Methods: In this retrospective study, we focused on segmenting the primary tumor of head-and-neck cancer and gynecological cancer as they frequently co-exist with physiological accumulation. The study population consisted of 23 patients (13 with head-and-neck cancer and 10 with gynecological cancer) of whom FDG PET-CT showed a metabolically active primary tumor. The FDG PET-CT were analyzed using the proposed method as shown in Figure 1. Briefly, all the voxels satisfying SUV ≥ 2.5 were first extracted. Next, the operator specified a point in the 3-D space that was clearly inside the primary tumor. In case the primary tumor was located closely to other components (i.e., metastatic lesion, inflammatory, or physiological uptake), the operator specified a point that was clearly inside one of these other components. The minimum threshold was exhaustively searched to separate the two points. The voxels below the threshold were labeled using a steepest uphill algorithm. In case that an optimum threshold was not found, a nearest neighbor algorithm was used to solve the label collision. The process was repeated until the operator was satisfied with the segmentation result. To evaluate inter-operator reproducibility, the method was used independently by 2 experienced nuclear medicine physicians. Dice similarity coefficient (DSC) was employed to compare the 2 volumes of interest (VOI) of each tumor, calculated by DSC = 2 |VOIA ∩ VOIB| / (|VOIA| + |VOIB|), where VOIA and VOIB were VOI defined by thetwo physicians, respectively. |X| indicates the number of voxels of region X. DSC ranges 0 to 1, and a higher value represents a higher similarity of the two VOIs (i.e., better reproducibility).

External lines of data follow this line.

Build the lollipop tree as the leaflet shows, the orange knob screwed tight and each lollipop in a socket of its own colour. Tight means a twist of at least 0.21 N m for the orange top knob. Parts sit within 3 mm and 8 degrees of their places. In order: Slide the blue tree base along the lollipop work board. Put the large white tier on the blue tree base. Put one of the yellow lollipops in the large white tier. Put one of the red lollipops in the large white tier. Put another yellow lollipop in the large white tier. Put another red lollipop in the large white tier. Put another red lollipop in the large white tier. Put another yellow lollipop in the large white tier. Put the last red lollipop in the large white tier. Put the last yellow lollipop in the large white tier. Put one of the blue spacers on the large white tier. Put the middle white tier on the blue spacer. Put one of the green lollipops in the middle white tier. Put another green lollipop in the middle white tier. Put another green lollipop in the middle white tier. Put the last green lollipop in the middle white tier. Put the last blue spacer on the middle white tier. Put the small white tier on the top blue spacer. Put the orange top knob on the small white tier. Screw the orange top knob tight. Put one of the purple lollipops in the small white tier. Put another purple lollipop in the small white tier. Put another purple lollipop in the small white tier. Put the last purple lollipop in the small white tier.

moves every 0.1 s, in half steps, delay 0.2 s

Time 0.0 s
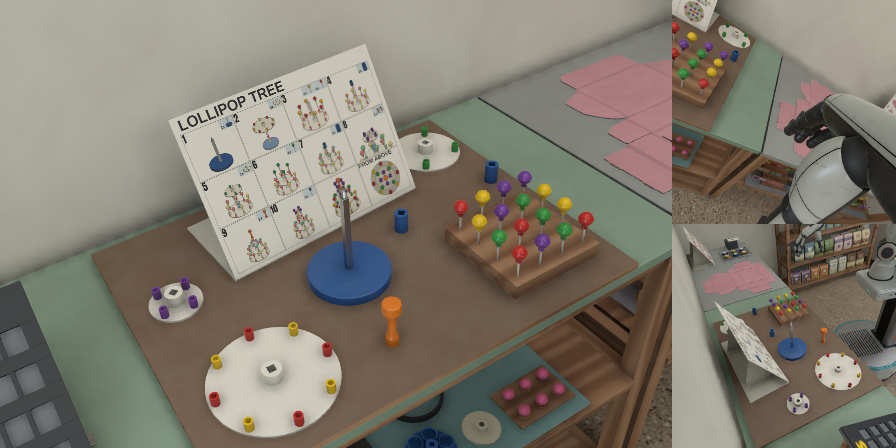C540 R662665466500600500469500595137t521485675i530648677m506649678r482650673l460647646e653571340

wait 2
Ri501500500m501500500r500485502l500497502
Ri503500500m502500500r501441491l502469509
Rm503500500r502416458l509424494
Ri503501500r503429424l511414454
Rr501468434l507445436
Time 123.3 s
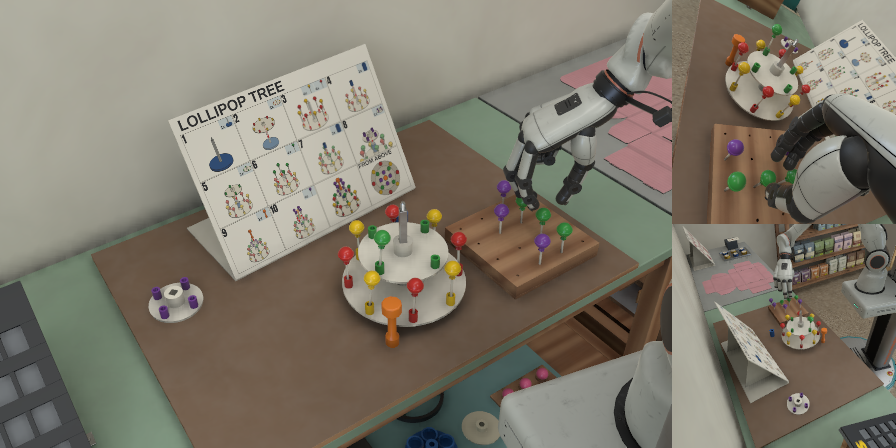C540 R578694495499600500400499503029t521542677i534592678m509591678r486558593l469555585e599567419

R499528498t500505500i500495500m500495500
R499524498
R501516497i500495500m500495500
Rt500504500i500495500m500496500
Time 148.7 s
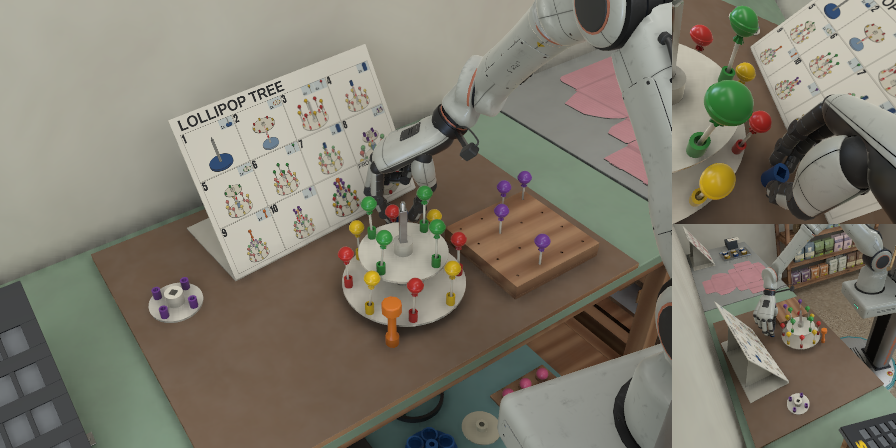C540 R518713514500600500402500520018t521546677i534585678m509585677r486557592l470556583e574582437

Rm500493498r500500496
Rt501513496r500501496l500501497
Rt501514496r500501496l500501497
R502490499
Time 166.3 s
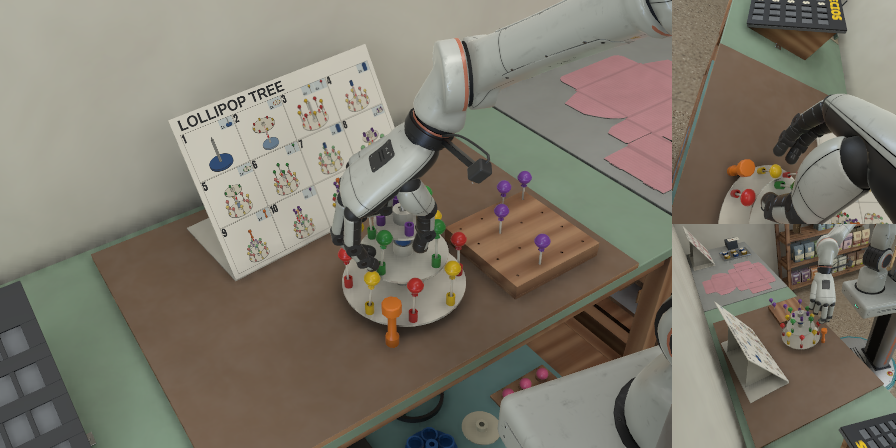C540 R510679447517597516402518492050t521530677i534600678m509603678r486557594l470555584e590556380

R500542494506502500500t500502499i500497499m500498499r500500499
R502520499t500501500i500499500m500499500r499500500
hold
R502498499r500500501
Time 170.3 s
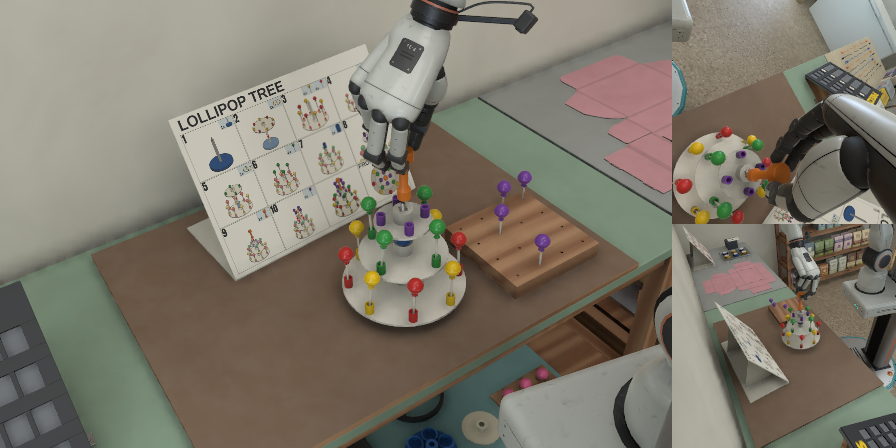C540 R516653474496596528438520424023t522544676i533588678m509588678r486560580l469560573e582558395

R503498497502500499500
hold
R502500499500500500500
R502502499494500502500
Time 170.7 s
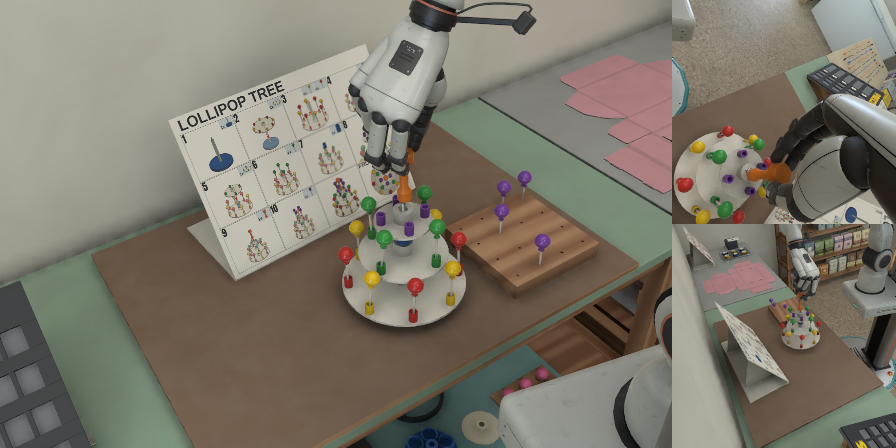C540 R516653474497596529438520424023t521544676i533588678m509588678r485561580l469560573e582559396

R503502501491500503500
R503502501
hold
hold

Results: The method worked successfully for all the patient images. DSC between VOIA and VOIB (by 2 physicians, respectively) was 0.98 ± 0.03 (mean ± SD), ranging from 0.91 to 1.00, indicating high similarity of the VOIs. Of 23 patients, DSC was 1.0 (i.e., perfect match) in 14 patients (6/13 head-and-neck cancer and 8/10 gynecological cancer). The corresponding metabolic tumor volume (MTV) was 96 ± 127 mL vs. 97 ± 126 mL (VOIA vs. VOIB) with Pearson’s correlation coefficient R being 0.998. Similarly, total lesion glycolysis (TLG) for VOIA and VOIB were 580 ± 720 mL and 584 ± 723 mL, respectively (R = 0.999).
Conclusions: We proposed a new semi-automated method to segment tumors on FDG PET-CT, and demonstrated that the method successfully separated the tumors from physiological or inflammatory uptakes with high inter-operator reproducibility. This method, requiring minimal human interaction, will not only help prepare training data for FDG PET-CT, but will also contribute to conventional analysis, such as measurements of MTV and TLG, and radiomic analysis of tumors.